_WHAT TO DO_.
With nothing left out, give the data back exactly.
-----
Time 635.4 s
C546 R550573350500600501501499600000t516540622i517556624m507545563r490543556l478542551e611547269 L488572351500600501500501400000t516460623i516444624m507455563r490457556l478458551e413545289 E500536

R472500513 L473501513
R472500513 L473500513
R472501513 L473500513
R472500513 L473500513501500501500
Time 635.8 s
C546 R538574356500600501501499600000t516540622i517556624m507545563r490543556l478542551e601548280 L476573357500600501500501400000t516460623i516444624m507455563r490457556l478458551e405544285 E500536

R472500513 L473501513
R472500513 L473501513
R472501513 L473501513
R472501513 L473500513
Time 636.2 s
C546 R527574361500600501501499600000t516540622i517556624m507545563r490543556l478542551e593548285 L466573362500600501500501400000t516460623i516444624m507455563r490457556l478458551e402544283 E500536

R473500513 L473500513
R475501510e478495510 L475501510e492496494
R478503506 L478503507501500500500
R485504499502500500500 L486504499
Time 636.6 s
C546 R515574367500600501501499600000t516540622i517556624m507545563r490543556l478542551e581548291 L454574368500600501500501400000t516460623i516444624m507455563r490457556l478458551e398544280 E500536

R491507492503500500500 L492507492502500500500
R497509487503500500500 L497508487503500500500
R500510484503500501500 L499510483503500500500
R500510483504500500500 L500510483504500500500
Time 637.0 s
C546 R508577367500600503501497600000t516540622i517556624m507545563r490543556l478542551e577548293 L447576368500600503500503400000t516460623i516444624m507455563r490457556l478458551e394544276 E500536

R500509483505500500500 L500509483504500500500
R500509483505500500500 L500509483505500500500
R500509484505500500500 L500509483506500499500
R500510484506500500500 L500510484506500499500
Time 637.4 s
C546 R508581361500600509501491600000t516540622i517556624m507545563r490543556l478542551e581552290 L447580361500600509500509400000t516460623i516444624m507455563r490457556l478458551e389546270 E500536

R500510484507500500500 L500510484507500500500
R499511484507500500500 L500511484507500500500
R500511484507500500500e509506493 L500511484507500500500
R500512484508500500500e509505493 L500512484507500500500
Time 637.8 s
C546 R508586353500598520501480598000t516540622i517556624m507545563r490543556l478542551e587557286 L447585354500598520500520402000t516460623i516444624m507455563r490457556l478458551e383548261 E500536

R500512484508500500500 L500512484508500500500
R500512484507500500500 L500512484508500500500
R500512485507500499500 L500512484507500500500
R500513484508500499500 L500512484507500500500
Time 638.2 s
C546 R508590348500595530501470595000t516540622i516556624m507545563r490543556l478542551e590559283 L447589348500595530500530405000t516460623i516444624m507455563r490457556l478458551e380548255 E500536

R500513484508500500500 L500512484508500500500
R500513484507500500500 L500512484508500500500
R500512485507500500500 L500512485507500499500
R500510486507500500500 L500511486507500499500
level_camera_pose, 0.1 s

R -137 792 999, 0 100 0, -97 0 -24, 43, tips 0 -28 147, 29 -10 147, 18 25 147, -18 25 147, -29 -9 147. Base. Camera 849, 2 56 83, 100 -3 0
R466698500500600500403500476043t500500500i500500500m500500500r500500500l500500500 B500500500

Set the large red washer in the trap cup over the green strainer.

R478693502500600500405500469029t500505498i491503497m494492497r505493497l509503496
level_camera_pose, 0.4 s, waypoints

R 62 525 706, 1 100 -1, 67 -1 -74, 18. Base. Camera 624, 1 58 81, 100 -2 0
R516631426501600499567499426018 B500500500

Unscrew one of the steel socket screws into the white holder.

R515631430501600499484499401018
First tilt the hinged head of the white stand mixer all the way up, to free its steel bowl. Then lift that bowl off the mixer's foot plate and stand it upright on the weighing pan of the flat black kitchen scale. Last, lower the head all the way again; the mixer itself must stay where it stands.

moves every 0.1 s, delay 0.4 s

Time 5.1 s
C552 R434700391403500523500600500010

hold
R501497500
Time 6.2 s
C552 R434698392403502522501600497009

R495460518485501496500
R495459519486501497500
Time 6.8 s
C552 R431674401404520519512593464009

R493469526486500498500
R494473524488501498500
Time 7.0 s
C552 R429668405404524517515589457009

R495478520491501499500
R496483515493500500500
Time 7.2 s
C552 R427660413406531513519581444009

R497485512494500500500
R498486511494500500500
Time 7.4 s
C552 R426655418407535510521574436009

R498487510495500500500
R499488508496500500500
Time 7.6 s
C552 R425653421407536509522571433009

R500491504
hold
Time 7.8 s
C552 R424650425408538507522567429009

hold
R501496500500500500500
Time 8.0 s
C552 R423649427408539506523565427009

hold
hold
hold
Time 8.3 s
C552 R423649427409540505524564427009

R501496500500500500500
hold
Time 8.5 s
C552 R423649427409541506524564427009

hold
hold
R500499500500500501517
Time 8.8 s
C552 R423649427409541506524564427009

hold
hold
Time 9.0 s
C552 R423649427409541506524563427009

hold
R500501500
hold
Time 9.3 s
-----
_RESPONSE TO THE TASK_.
Time 635.4 s
C546 R550573350500600501501499600000t516540622i517556624m507545563r490543556l478542551e611547269 L488572351500600501500501400000t516460623i516444624m507455563r490457556l478458551e413545289 E500536

R472500513 L473501513
R472500513 L473500513
R472501513 L473500513
R472500513 L473500513501500501500
Time 635.8 s
C546 R538574356500600501501499600000t516540622i517556624m507545563r490543556l478542551e601548280 L476573357500600501500501400000t516460623i516444624m507455563r490457556l478458551e405544285 E500536

R472500513 L473501513
R472500513 L473501513
R472501513 L473501513
R472501513 L473500513
Time 636.2 s
C546 R527574361500600501501499600000t516540622i517556624m507545563r490543556l478542551e593548285 L466573362500600501500501400000t516460623i516444624m507455563r490457556l478458551e402544283 E500536

R473500513 L473500513
R475501510e478495510 L475501510e492496494
R478503506 L478503507501500500500
R485504499502500500500 L486504499
Time 636.6 s
C546 R515574367500600501501499600000t516540622i517556624m507545563r490543556l478542551e581548291 L454574368500600501500501400000t516460623i516444624m507455563r490457556l478458551e398544280 E500536

R491507492503500500500 L492507492502500500500
R497509487503500500500 L497508487503500500500
R500510484503500501500 L499510483503500500500
R500510483504500500500 L500510483504500500500
Time 637.0 s
C546 R508577367500600503501497600000t516540622i517556624m507545563r490543556l478542551e577548293 L447576368500600503500503400000t516460623i516444624m507455563r490457556l478458551e394544276 E500536

R500509483505500500500 L500509483504500500500
R500509483505500500500 L500509483505500500500
R500509484505500500500 L500509483506500499500
R500510484506500500500 L500510484506500499500
Time 637.4 s
C546 R508581361500600509501491600000t516540622i517556624m507545563r490543556l478542551e581552290 L447580361500600509500509400000t516460623i516444624m507455563r490457556l478458551e389546270 E500536

R500510484507500500500 L500510484507500500500
R499511484507500500500 L500511484507500500500
R500511484507500500500e509506493 L500511484507500500500
R500512484508500500500e509505493 L500512484507500500500
Time 637.8 s
C546 R508586353500598520501480598000t516540622i517556624m507545563r490543556l478542551e587557286 L447585354500598520500520402000t516460623i516444624m507455563r490457556l478458551e383548261 E500536

R500512484508500500500 L500512484508500500500
R500512484507500500500 L500512484508500500500
R500512485507500499500 L500512484507500500500
R500513484508500499500 L500512484507500500500
Time 638.2 s
C546 R508590348500595530501470595000t516540622i516556624m507545563r490543556l478542551e590559283 L447589348500595530500530405000t516460623i516444624m507455563r490457556l478458551e380548255 E500536

R500513484508500500500 L500512484508500500500
R500513484507500500500 L500512484508500500500
R500512485507500500500 L500512485507500499500
R500510486507500500500 L500511486507500499500
level_camera_pose, 0.1 s

R -137 792 999, 0 100 0, -97 0 -24, 43, tips 0 -28 147, 29 -10 147, 18 25 147, -18 25 147, -29 -9 147. Base. Camera 849, 2 56 83, 100 -3 0
R466698500500600500403500476043t500500500i500500500m500500500r500500500l500500500 B500500500

Set the large red washer in the trap cup over the green strainer.

R478693502500600500405500469029t500505498i491503497m494492497r505493497l509503496
level_camera_pose, 0.4 s, waypoints

R 62 525 706, 1 100 -1, 67 -1 -74, 18. Base. Camera 624, 1 58 81, 100 -2 0
R516631426501600499567499426018 B500500500

Unscrew one of the steel socket screws into the white holder.

R515631430501600499484499401018
First tilt the hinged head of the white stand mixer all the way up, to free its steel bowl. Then lift that bowl off the mixer's foot plate and stand it upright on the weighing pan of the flat black kitchen scale. Last, lower the head all the way again; the mixer itself must stay where it stands.

moves every 0.1 s, delay 0.4 s

Time 5.1 s
C552 R434700391403500523500600500010

hold
R501497500
Time 6.2 s
C552 R434698392403502522501600497009

R495460518485501496500
R495459519486501497500
Time 6.8 s
C552 R431674401404520519512593464009

R493469526486500498500
R494473524488501498500
Time 7.0 s
C552 R429668405404524517515589457009

R495478520491501499500
R496483515493500500500
Time 7.2 s
C552 R427660413406531513519581444009

R497485512494500500500
R498486511494500500500
Time 7.4 s
C552 R426655418407535510521574436009

R498487510495500500500
R499488508496500500500
Time 7.6 s
C552 R425653421407536509522571433009

R500491504
hold
Time 7.8 s
C552 R424650425408538507522567429009

hold
R501496500500500500500
Time 8.0 s
C552 R423649427408539506523565427009

hold
hold
hold
Time 8.3 s
C552 R423649427409540505524564427009

R501496500500500500500
hold
Time 8.5 s
C552 R423649427409541506524564427009

hold
hold
R500499500500500501517
Time 8.8 s
C552 R423649427409541506524564427009

hold
hold
Time 9.0 s
C552 R423649427409541506524563427009

hold
R500501500
hold
Time 9.3 s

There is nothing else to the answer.